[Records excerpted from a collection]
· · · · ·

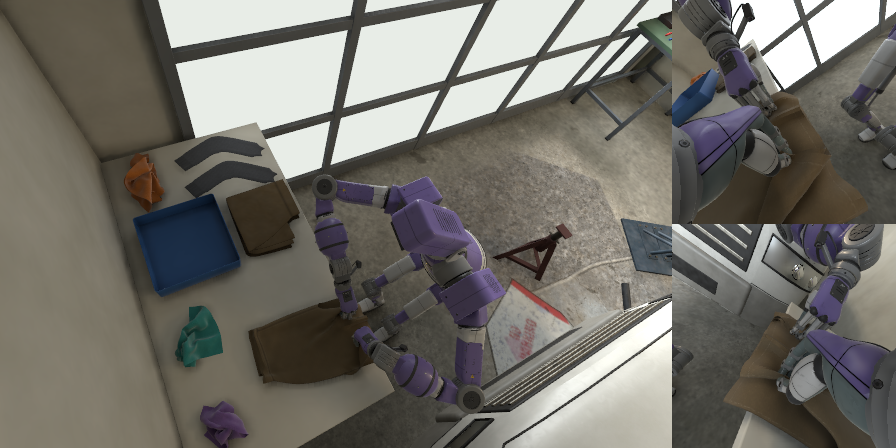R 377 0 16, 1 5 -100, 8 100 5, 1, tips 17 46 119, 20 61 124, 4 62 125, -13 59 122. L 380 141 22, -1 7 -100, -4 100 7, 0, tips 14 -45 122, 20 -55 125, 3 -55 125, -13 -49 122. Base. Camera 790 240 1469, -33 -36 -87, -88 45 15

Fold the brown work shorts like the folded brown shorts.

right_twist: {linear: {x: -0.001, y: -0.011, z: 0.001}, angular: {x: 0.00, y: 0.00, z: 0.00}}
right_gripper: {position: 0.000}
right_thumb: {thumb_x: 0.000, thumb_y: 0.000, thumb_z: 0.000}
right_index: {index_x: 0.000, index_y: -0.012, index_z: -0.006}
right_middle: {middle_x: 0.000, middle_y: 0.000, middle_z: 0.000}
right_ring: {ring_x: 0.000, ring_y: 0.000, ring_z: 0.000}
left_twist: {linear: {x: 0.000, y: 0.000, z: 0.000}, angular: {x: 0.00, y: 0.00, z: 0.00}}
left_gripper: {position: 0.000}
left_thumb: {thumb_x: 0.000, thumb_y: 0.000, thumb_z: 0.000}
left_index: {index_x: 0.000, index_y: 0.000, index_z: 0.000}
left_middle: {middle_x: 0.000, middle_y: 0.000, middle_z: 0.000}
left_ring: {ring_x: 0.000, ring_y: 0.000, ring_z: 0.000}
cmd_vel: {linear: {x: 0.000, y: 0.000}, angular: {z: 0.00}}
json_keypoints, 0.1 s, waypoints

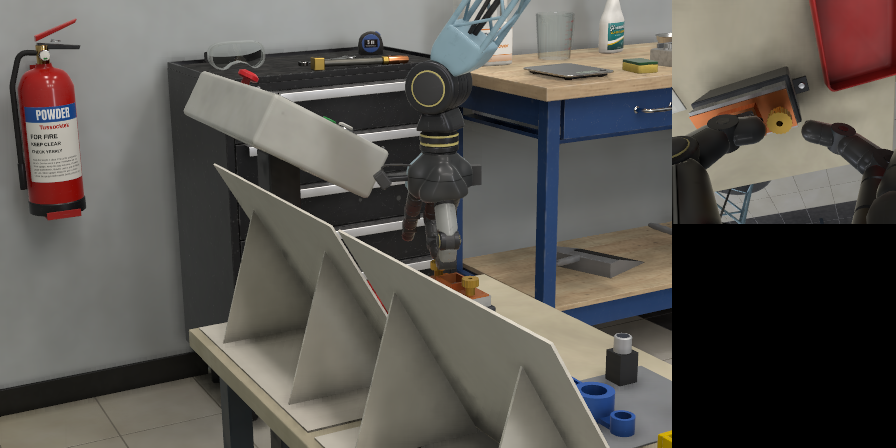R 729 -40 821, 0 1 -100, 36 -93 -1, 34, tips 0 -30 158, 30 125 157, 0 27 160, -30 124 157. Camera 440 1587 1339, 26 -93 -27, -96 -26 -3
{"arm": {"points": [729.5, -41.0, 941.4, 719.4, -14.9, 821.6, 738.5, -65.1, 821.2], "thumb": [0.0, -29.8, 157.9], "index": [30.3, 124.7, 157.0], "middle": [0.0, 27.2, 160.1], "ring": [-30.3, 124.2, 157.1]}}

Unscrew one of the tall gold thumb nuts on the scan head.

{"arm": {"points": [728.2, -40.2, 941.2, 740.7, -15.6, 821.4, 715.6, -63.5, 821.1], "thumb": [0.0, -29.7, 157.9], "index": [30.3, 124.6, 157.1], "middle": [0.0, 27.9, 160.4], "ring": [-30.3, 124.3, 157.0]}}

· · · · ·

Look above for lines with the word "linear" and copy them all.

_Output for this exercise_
right_twist: {linear: {x: -0.001, y: -0.011, z: 0.001}, angular: {x: 0.00, y: 0.00, z: 0.00}}
left_twist: {linear: {x: 0.000, y: 0.000, z: 0.000}, angular: {x: 0.00, y: 0.00, z: 0.00}}
cmd_vel: {linear: {x: 0.000, y: 0.000}, angular: {z: 0.00}}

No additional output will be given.